Michele Raviart – Città del Vaticano, Vatican News

Gesù non è venuto a ritoccare e perfezionare l’idea che gli uomini si sono fatti di Dio, ma a rovesciarla e a mostrare loro il Suo vero volto con la morte sulla croce. Un sacrificio che può essere testimoniato solo nel silenzio, quello di Papa Francesco, quando si ferma a pregare davanti l’altare, e quello dei 4.500 fedeli presenti nella Basilica di San Pietro per la celebrazione della Passione del Signore. Solo quando sarà alzato sulla croce, infatti, si conoscerà quello che “Lui è”, in senso assoluto e metafisico. A ribadirlo è il cardinale Raniero Cantalamessa, predicatore dalla Casa Pontificia, nella sua omelia, ispirata a quanto Gesù rivela ai farisei nel Vangelo di Giovanni: “Quando avrete innalzato il Figlio dell’uomo, allora conoscerete che Io Sono”.

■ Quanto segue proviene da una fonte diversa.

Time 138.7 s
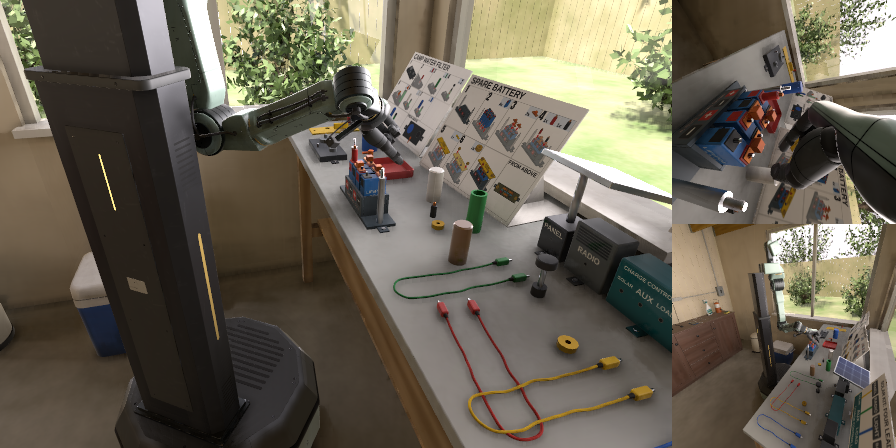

Nella croce il rispetto della libertà degli uomini
Gesù è venuto a “rovesciare” l’idea di Dio ma, sottolinea il porporato, “L’idea di  Dio che Gesù è venuto a cambiare, purtroppo ce la portiamo tutti dentro, nel nostro inconscio”, perché “si può parlare di un Dio unico, puro spirito, ente supremo”, ma è difficile vederlo “nell’annientamento della sua morte in croce”. Per capirlo è infatti necessario riflettere sul vero significato dell’onnipotenza di Dio. “Di fronte alle creature umane”, spiega padre Cantalamessa, Dio si trova infatti “sprovvisto di ogni capacità, non soltanto costrittiva, ma anche difensiva. Non può intervenire di autorità per imporsi a loro. Non può fare altro che rispettare, in misura infinita, la libera scelta degli uomini”. Il vero volto della sua onnipotenza, allora, si rivela “nel suo Figlio che si mette in ginocchio davanti ai discepoli per lavare loro i piedi; in lui che, ridotto alla più radicale impotenza sulla croce continua ad amare e perdonare, senza mai condannare”.

Cancellarsi, non mettersi in mostra
La vera onnipotenza di Dio, quindi, “è la totale impotenza del Calvario”. Ci vuole infatti “poca potenza per mettersi in mostra”, ma “che ne vuole molta, per mettersi da parte, per cancellarsi”. “Che lezione per noi che, più o meno consciamente, vogliamo sempre metterci in mostra!”, ribadisce il porporato, “che lezione soprattutto per i potenti della terra! Per quelli tra essi che neppure remotamente pensano a servire, ma solo al potere per il potere”.
Il trionfo dato nell’invisibile è eterno

Lo stesso trionfo della risurrezione, “definitivo e irresistibile” è diverso dallo sfarzo di quello degli imperatori o dal “trionfo della Santa Chiesa” di cui si parlava in passato. “La risurrezione”, continua, “avviene nel mistero, senza testimoni”. Mentre la sua morte viene vista da una grande folla e dalle massime autorità politiche e religiose, “da risorto, Gesù appare soltanto a pochi discepoli, fuori dai riflettori”. Dopo aver sofferto, infatti, “non bisogna aspettarsi un trionfo esteriore, visibile, come una gloria terrena. Il trionfo è dato nell’ invisibile ed è di ordine infinitamente superiore perché è eterno! I martiri di ieri e di oggi ne sono la prova”.

L’onnipotenza dell’amore
“Non è una rivincita che umilia i suoi avversari”, spiega ancora padre Cantalamessa, perché “ogni vendetta sarebbe incompatibile con l’amore che Cristo ha voluto testimoniare agli uomini con la sua passione”.  Lo ribadiscono le Sue parole sulla croce: “Venite a me, voi tutti che siete affaticati e stanchi e io vi darò ristoro”. “Uno che non ha, Lui stesso, una pietra su cui posare il capo, uno che è stato rifiutato dai suoi, condannato a morte”, conclude il predicatore della Casa Pontificia, “si rivolge all’umanità intera, di tutti i luoghi e di tutti i tempi”. Tutti, nessuno escluso: “l’anziano, malato e solo”, chi “il mondo lascia morire nella miseria, nella fame o sotto le bombe”, chi per la sua fede in Lui o per la sua lotta per la libertà languisce in una cella di prigione”, la donna vittima di violenza. Rinunciando all’idea umana di onnipotenza, conserva intatta la Sua, che è l’onnipotenza dell’amore.